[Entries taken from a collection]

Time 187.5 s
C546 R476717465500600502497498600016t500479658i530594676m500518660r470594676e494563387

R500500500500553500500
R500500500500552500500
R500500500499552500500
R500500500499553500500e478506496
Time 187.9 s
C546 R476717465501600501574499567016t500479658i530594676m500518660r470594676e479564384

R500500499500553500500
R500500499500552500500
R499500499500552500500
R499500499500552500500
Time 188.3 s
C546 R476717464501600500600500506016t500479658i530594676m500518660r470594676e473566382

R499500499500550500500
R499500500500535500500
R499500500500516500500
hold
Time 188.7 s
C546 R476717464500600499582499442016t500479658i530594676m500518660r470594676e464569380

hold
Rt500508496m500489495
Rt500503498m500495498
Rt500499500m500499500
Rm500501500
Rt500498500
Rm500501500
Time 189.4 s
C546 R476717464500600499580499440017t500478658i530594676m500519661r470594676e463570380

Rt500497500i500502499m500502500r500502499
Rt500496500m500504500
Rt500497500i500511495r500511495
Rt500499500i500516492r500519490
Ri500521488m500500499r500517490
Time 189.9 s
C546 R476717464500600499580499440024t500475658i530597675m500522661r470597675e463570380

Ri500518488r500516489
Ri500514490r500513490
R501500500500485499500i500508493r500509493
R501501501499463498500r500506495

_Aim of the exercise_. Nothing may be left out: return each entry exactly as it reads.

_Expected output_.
Time 187.5 s
C546 R476717465500600502497498600016t500479658i530594676m500518660r470594676e494563387

R500500500500553500500
R500500500500552500500
R500500500499552500500
R500500500499553500500e478506496
Time 187.9 s
C546 R476717465501600501574499567016t500479658i530594676m500518660r470594676e479564384

R500500499500553500500
R500500499500552500500
R499500499500552500500
R499500499500552500500
Time 188.3 s
C546 R476717464501600500600500506016t500479658i530594676m500518660r470594676e473566382

R499500499500550500500
R499500500500535500500
R499500500500516500500
hold
Time 188.7 s
C546 R476717464500600499582499442016t500479658i530594676m500518660r470594676e464569380

hold
Rt500508496m500489495
Rt500503498m500495498
Rt500499500m500499500
Rm500501500
Rt500498500
Rm500501500
Time 189.4 s
C546 R476717464500600499580499440017t500478658i530594676m500519661r470594676e463570380

Rt500497500i500502499m500502500r500502499
Rt500496500m500504500
Rt500497500i500511495r500511495
Rt500499500i500516492r500519490
Ri500521488m500500499r500517490
Time 189.9 s
C546 R476717464500600499580499440024t500475658i530597675m500522661r470597675e463570380

Ri500518488r500516489
Ri500514490r500513490
R501500500500485499500i500508493r500509493
R501501501499463498500r500506495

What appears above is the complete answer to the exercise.